The defense chiefs of the United States and China met on the sidelines of a regional summit in Cambodia on Tuesday to discuss strained bilateral relations and regional and global security concerns, US and Chinese officials said.
It was the second face-to-face meeting between US Defense Secretary Lloyd J. Austin II and China’s Minister of National Defense General Wei Fenghe in six months. It comes just over a week after US President Joe Biden and Chinese President Xi Jinping met in Indonesia, which was widely seen as an effort to ease tensions between the two superpowers over trade and China’s claims to Taiwan.

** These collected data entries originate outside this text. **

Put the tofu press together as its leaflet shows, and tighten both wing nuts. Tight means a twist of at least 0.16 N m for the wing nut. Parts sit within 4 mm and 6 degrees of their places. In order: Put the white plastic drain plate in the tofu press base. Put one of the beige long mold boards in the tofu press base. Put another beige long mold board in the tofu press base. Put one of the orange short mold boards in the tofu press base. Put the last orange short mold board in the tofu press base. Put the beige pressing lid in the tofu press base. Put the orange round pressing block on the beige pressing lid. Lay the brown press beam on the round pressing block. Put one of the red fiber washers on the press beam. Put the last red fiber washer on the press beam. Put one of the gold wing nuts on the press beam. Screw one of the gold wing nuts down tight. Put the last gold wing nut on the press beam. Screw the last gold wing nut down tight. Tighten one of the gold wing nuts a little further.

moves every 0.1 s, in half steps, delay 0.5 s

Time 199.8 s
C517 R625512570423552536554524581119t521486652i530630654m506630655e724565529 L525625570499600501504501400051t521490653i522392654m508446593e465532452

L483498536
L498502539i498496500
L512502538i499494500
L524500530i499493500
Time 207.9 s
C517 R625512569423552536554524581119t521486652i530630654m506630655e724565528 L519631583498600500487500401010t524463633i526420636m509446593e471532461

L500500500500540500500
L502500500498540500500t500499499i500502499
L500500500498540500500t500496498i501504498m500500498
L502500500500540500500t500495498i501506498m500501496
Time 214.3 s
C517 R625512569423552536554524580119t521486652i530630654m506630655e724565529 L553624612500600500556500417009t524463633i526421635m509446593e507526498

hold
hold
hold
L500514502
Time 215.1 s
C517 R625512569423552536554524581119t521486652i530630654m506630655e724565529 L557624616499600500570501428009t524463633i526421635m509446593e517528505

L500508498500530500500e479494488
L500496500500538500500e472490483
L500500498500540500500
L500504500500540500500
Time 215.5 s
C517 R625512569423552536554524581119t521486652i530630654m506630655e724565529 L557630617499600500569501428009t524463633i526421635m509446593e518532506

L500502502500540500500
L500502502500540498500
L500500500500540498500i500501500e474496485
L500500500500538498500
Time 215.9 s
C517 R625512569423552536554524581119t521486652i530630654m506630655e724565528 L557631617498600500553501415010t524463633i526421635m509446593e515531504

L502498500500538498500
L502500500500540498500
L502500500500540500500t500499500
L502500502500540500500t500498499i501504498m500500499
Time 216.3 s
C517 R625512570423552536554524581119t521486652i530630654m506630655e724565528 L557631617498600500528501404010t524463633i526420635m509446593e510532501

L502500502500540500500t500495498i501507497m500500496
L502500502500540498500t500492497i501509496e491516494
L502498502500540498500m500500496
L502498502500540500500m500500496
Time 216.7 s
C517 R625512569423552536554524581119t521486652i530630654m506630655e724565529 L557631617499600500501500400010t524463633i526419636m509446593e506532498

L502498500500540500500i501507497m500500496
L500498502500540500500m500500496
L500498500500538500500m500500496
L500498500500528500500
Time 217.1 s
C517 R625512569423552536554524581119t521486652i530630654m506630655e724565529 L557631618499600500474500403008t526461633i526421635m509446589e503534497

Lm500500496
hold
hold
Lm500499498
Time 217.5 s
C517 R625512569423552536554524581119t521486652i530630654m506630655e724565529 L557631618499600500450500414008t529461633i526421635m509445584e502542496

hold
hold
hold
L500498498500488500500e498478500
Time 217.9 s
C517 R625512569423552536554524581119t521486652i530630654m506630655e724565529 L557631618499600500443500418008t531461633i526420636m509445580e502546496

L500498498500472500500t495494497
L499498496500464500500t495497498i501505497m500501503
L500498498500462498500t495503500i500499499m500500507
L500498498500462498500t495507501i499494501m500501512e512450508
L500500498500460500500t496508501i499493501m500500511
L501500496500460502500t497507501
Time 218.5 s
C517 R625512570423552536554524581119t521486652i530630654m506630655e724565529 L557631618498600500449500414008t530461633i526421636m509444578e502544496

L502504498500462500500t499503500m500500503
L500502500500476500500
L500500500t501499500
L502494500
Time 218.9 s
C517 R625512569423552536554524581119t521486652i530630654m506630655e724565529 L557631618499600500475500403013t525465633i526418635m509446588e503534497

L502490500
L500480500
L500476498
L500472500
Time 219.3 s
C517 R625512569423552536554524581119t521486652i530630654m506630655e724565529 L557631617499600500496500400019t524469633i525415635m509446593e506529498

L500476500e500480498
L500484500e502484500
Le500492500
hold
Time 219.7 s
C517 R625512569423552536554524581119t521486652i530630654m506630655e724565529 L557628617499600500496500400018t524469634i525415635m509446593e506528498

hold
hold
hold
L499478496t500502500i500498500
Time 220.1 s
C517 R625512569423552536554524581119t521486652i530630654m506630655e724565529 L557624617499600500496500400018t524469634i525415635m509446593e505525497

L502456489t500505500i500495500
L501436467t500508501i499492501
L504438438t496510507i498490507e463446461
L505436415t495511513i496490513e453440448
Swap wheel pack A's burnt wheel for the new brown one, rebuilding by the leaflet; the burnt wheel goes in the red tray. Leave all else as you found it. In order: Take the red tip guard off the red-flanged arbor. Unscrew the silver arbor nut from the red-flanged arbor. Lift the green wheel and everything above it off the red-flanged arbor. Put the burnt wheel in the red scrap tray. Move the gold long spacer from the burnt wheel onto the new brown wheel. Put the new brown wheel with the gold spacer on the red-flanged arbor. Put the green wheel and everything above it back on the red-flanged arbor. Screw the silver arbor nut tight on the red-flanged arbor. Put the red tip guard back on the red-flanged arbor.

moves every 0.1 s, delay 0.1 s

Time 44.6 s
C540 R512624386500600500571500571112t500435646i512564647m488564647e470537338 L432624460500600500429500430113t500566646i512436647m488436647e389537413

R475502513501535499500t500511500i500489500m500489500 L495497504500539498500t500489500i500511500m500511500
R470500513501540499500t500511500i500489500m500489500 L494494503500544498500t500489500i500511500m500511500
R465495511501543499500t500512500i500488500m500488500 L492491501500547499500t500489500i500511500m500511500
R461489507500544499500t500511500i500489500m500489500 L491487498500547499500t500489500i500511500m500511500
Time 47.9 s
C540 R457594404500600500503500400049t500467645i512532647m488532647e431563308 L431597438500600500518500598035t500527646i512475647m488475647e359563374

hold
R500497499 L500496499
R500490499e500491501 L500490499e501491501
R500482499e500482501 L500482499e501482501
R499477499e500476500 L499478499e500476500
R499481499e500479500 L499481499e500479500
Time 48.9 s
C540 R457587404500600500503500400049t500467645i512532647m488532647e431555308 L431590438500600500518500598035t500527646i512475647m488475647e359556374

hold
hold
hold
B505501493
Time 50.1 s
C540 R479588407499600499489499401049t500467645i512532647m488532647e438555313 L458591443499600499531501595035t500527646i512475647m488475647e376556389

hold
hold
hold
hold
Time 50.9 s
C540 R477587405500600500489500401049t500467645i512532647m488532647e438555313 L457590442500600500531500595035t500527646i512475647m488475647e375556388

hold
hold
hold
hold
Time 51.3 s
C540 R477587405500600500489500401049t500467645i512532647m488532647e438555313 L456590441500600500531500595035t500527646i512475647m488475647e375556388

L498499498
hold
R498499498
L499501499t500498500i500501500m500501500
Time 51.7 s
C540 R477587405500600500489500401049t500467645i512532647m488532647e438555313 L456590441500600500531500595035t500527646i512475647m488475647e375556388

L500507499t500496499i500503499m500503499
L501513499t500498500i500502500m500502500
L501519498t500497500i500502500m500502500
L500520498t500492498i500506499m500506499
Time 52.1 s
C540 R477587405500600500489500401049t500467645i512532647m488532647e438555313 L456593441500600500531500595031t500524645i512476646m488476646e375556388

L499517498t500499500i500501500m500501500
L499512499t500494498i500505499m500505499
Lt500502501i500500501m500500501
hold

Austin and Wei are in Siem Reap, Cambodia, attending a meeting of defense ministers of the Association of Southeast Asian Nations and other key Asia-Pacific countries.
Already strained relations between Washington and Beijing escalated in August when US House Speaker Nancy Pelosi visited Taiwan, which is independent but claimed by China. The US, Taiwan’s most important ally, has a long-standing “one China” policy that recognizes Beijing’s government but allows for informal relations and defense ties with Taipei and “strategic ambiguity” over whether the US would respond militarily if the island was attacked.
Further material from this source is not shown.